- Born: August 5, 1740 Burlington County, New Jersey
- Died: September 21, 1824 (aged 84) Burlington County, New Jersey
- Spouse: Esther Warrington
- Children: William, b: July 29, 1763 Samuel, b: January 27, 1765 Joseph, b: February 8, 1768 Abigail, b: October 6, 1770 Rachel, b: August 21, 1773 William, b: January 11, 1776 John, b: May 26, 1778 Benjamin, b: November 19, 1780 Esther, b: January 30, 1783 Hannah, b: May 4, 1785
- Parent(s): Robert Hunt, Jr. Abigail Wood

= John Hunt (Quaker minister) =

Prominent Quaker minister and journalist from Moorestown, New Jersey

John Hunt was a prominent Quaker minister and journalist from Moorestown, New Jersey. He kept a diary, most of which has been preserved, from 1770 to 1824. The diary relates Hunt's personal activities, concerns and beliefs. It is also a concise source of primary evidence that documents local people and events.
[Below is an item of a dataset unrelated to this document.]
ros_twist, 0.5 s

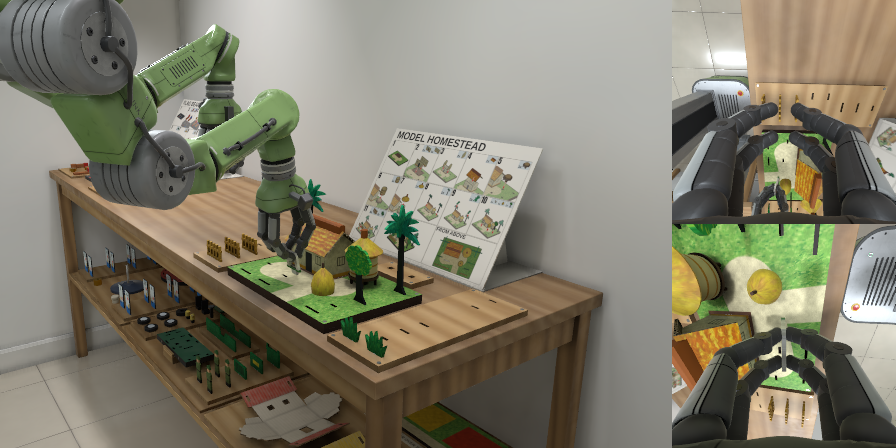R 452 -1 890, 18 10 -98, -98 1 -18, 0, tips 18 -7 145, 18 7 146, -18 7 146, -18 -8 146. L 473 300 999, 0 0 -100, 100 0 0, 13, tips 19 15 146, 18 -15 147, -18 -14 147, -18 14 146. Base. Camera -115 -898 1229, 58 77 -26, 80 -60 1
John Hunt, the son of Robert Hunt, Jr. (April 21, 1709 – February 29, 1764) and Abigail Wood (c. 1715 – February 22, 1747), his wife, was born August 5, 1740, at the small, rural community of Mount Pleasant. Mount Pleasant is located in Mansfield Township, Burlington County, New Jersey about two miles east of the town of Columbus. His father was a first cousin to John Woolman, the renowned Quaker minister. The family moved to a farm at Colestown, a small community located three miles south of Moorestown. Here, Abigail Hunt died February 22, 1747. Robert Hunt and Martha Bates (c. 1725 – 1770), widow of George Ward, were married in May 1749. Robert Hunt's seven children, from both marriages, lived together on the farm at Colestown.

John Hunt and Esther Warrington were married March 17, 1763, in the Friends Meetinghouse at Moorestown. They had ten children, three of whom died young. Hunt was a Quaker minister for more than 50 years.

John Hunt died September 21, 1824, and was buried in the Moorestown Friends burial ground.

His memorial, published in 1842, highlighted his public testimony concerning pride and superfluity, and stated that he was particularly concerned with temperance.

==Bibliography==

- Gummere, Amelia Mott (1922). The journal and essays of John Woolman. New York: The Macmillan Company.
- Hart, Craig (2004). "Lou Hoover", A genealogy of the wives of the American presidents and their first two generations of descent. North Carolina, Jefferson: McFarland & Co., Inc. pp. 129–133.
- Hunt Family Papers, Friends Historical Library of Swarthmore College, Swarthmore, Pennsylvania.
- Hunt, John (1770–1824). John Hunt's journal. RG 5/240, Friends Historical Library of Swarthmore College, Swarthmore, Pennsylvania 19081-1399.
- Hynes, Judy, et al. (1997). The descendants of John and Elizabeth (Woolman) Borton. Mount Holly, New Jersey: John Woolman Memorial Association.
- Memorials concerning deceased Friends (1842). Philadelphia: S. B. Chapman & Co., pp. 12–16.
- Lamborn, Suzanne Parry (2006). John and Sarah Roberts, with many related families. Morgantown, Pennsylvania: Masthof Press, ISBN 1-932864-58-X.
- Matlack, Asa. Letterbooks of Asa Matlack. Genealogical Society of Pennsylvania, Philadelphia, Pennsylvania.
- Woodward, E. M. (1883). History of Burlington County, New Jersey, with biographical sketches of many of its pioneers and prominent men. Philadelphia: Everts & Peck. pp. 270–271.